Ира Аллор - Девятое кольцо, или Пестрая книга Арды
Задыхаясь от жалости и отвращения, Ауле позвал снова, пытаясь разорвать сеть, сосредоточась на одном: вырвать майа из цепких, злых объятий. Он звал, вкладывая в этот зов всю силу горных недр… Наконец ему ответили — слабо, искаженным усталостью голосом:
— Кто здесь?
— Это я, Ауле, ты узнаешь меня? Я помогу тебе вернуться…
— Уходи, здесь опасно… для живых.
— Только с тобой.
— Не надо, меня уже почти нет. И хорошо. Прости за беспокойство и спасайся.
— Я пришел за тобой. Ты должен жить, ты не можешь исчезнуть — вот так.
— Могу. Когда-нибудь это меня уничтожит. Осталось немного, я потерплю.
— А как же я?
— А какая радость от ходячего трупа? Только мучить будем друг друга — я ведь не смогу забыть, а беспамятным и подавно жить не хочу. Зачем тебе столько неприятностей, да еще от чужого сотворенного?

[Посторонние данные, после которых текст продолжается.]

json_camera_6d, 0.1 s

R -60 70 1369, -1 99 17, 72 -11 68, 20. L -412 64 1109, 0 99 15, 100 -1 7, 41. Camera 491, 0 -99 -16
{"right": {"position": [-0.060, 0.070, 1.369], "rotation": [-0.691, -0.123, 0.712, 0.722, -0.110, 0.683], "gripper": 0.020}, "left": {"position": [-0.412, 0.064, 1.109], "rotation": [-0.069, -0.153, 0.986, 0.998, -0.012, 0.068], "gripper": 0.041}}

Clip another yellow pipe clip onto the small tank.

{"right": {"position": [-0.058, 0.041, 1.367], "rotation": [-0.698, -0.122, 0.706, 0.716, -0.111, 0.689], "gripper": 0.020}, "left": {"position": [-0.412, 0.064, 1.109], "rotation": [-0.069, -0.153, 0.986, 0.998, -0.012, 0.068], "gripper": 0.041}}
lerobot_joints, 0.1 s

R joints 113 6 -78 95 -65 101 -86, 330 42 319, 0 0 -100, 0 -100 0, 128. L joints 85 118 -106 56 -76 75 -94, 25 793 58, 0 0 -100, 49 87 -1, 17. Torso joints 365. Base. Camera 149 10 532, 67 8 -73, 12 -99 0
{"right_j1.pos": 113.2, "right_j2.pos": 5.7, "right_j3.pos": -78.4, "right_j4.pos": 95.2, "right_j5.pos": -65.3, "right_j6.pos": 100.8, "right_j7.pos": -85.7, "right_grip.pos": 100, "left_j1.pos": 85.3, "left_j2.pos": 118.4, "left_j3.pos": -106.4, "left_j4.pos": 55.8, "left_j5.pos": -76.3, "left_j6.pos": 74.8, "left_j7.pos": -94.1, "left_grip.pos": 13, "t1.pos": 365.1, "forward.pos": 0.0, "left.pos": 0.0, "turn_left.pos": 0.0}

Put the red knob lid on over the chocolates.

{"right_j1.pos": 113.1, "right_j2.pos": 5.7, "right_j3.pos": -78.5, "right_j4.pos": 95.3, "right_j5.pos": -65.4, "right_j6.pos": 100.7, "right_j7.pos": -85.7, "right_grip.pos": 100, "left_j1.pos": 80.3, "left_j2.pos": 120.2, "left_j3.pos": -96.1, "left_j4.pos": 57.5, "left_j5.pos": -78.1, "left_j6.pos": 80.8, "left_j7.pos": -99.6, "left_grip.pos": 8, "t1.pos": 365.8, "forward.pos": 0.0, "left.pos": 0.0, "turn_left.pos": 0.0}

— Значит, ты никогда не считал меня своим? Хоть чуть-чуть? Ведь это из-за меня ты… — Горечь душила Ауле, а жадное до страданий Ничто подхватило тысячами голосов, как жуткое эхо: «…не твой, не твой, ты один и будешь один всегда, ни одного из них не уберег, трус, ничтожество… ничто…» Вала чувствовал, как отчаяние опутывает, лишая сил, сейчас Бездна поглотит его, как пылинку, но не уничтожит — он станет ее бессмертной игрушкой, корчащейся от душевных мук бабочкой, пронзенной иглой воспоминаний, раздавленной и униженной… Как Курумо, что ждет небытия уже семьсот лет — и не получит, ибо нужен этой нетварной твари именно живым — настолько, чтобы осознавать себя. Чтобы помнить и вспоминать. Все время. Всегда.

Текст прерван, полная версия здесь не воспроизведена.